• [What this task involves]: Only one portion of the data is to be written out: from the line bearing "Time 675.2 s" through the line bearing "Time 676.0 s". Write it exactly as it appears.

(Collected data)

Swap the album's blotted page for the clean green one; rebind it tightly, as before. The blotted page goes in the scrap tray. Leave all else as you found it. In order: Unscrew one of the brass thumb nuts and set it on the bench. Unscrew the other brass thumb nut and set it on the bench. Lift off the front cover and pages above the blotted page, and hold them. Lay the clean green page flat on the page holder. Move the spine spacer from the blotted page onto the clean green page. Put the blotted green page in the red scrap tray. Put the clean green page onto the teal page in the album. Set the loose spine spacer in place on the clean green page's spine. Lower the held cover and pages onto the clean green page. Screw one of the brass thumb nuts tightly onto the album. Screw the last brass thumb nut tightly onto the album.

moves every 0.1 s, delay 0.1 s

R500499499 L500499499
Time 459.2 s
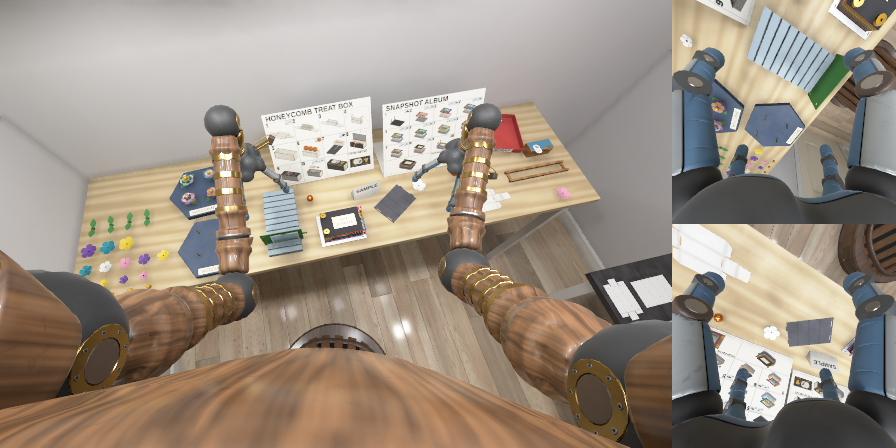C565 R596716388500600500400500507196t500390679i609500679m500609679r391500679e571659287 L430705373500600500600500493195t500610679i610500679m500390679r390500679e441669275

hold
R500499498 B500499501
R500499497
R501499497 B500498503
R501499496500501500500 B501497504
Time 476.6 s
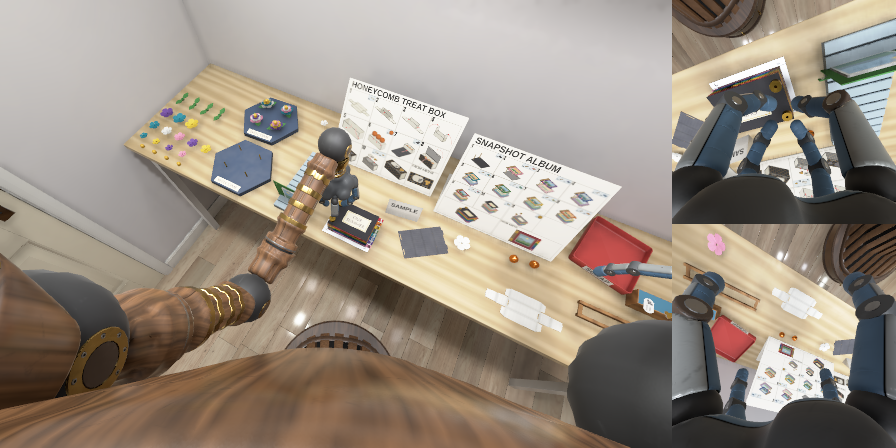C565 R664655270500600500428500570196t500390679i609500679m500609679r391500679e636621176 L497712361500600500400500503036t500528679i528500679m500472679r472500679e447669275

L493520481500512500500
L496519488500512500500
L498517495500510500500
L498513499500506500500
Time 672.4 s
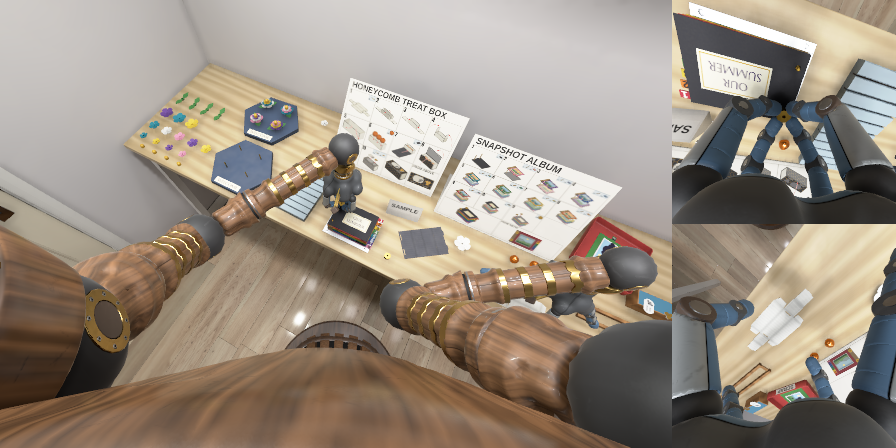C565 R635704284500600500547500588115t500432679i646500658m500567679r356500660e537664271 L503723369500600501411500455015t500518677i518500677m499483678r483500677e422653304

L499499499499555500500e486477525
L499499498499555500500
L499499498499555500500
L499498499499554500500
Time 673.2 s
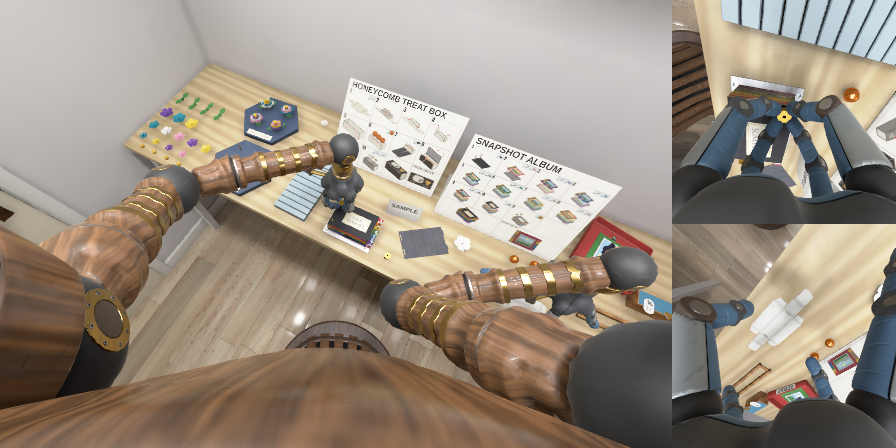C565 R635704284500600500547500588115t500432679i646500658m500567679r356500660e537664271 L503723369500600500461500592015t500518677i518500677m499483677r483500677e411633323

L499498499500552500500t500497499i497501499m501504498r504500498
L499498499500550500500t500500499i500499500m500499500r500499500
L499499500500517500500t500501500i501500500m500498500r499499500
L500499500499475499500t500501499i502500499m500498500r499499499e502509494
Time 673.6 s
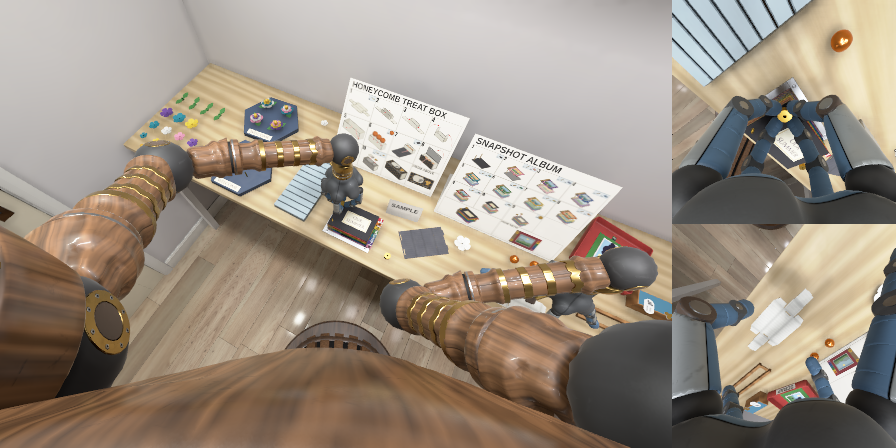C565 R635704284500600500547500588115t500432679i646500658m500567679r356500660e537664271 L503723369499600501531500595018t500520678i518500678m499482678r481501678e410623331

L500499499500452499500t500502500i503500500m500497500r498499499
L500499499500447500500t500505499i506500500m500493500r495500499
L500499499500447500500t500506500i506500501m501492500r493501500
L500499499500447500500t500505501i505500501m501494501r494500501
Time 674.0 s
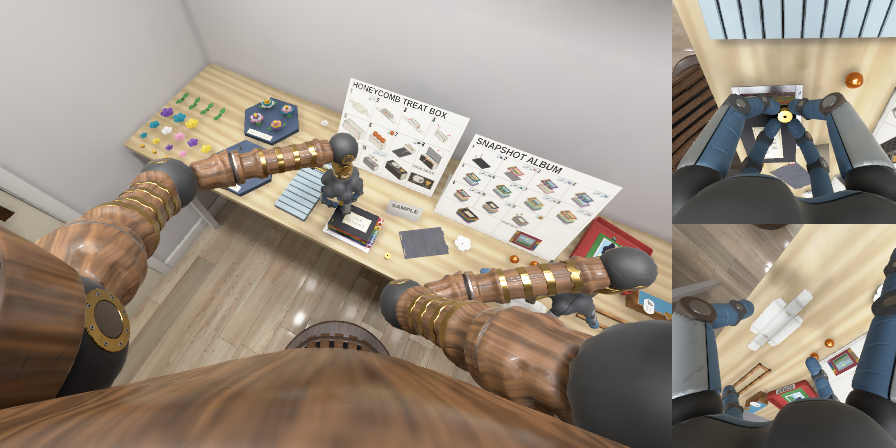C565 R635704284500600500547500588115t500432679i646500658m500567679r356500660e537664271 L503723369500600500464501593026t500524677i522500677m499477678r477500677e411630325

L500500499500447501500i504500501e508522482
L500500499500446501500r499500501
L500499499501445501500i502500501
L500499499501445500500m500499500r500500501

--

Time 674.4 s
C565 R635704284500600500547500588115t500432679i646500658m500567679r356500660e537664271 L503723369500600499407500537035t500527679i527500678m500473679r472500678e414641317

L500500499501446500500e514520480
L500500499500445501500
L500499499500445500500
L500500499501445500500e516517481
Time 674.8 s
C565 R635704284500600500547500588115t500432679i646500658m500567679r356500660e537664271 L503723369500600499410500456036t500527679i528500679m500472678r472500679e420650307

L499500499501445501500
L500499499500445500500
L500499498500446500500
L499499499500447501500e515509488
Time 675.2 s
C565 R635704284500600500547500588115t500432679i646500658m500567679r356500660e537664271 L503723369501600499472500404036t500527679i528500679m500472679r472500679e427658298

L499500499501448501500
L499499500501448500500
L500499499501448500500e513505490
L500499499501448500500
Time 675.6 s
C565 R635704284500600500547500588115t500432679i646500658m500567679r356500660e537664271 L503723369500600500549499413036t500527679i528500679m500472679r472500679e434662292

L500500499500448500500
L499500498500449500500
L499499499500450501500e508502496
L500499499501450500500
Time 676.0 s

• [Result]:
Time 675.2 s
C565 R635704284500600500547500588115t500432679i646500658m500567679r356500660e537664271 L503723369501600499472500404036t500527679i528500679m500472679r472500679e427658298

L499500499501448501500
L499499500501448500500
L500499499501448500500e513505490
L500499499501448500500
Time 675.6 s
C565 R635704284500600500547500588115t500432679i646500658m500567679r356500660e537664271 L503723369500600500549499413036t500527679i528500679m500472679r472500679e434662292

L500500499500448500500
L499500498500449500500
L499499499500450501500e508502496
L500499499501450500500
Time 676.0 s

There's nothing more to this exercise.